Once a week should be enough to keep your battery charged. You should get your battery tested for free at your local auto parts store.

If your battery is fine, I recommend a battery tender.

If you really want to do this, don’t disconnect the terminals. too much work disconnecting and reconnecting. As mentioned, a “kill switch”, a switch put on the negative cable to open the circuit.

You are probably right about the alarm system being the problem. You could have a shop the specializes in alarm installations properly disconnect it and eliminate the drain. or, as others have suggested, install a switch in one of the battery cables.

This is the one I was thinking of. If you can disconnect a batt terminal, you can install one of these. Have you thought about the hassle of resetting the clock and radio stations ever time you power down?

More important than loosing the clock and radio settings, a '97 is an OBD II engine computer. I expect that it will loose its memory when you disconnect the battery, and have to ‘relearn’ its normal parameters every time you restart the car. Since most cars require several start/warmup cycles to get dialed in, the system will never be quite dialed in.

5 miles, a restart, and 5 miles home is not enough to charge your battery. That is probably why it is going dead. If it has gone dead several times, you are going to need a new battery, as maintenance free batteries won’t tolerate deep cycling very many times.

Some sort of battery tender would seem to be the best solution. If you park outside. a solar cell unit like they put on RVs while they are parked would be a good choice.

I have seen the idle re-learn mess on OBD1 cars,the idle is all over the map for up to 20 min. it seems. My experience is it is not so severe for OBD2 cars. Maybe some one can comment on throttle and transmission adaptive value re-learns,I would have to look it up and it is probably not the same for all cars.

The LED is probably drawing only 20 mA. You could have some parasitic loss that is not normal. I would check that out. If that is normal, and the battery tests good, get a battery maintainer if you can plug one in. As others have written, 5 miles every week is going to do more harm than good. Take it out every month for 25 miles instead.

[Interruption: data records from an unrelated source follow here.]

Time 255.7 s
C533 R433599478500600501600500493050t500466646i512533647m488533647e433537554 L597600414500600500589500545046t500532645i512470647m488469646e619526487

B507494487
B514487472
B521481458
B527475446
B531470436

I would not want to be having my OBD II car relearning all the time so unhooking the battery would not be my favored solution. One other comment/question. Don’t Miatas have a relatively specialized AGM recombinant battery located in the trunk? If so, not everyone is going to have a replacement.

Yes, The OEM batt is a AGM type. The Westco is the hot aftermarket unit. I have a replacement Mazda batt the is a sealed wet type with the vent tubes for exiting gases out side the trunk.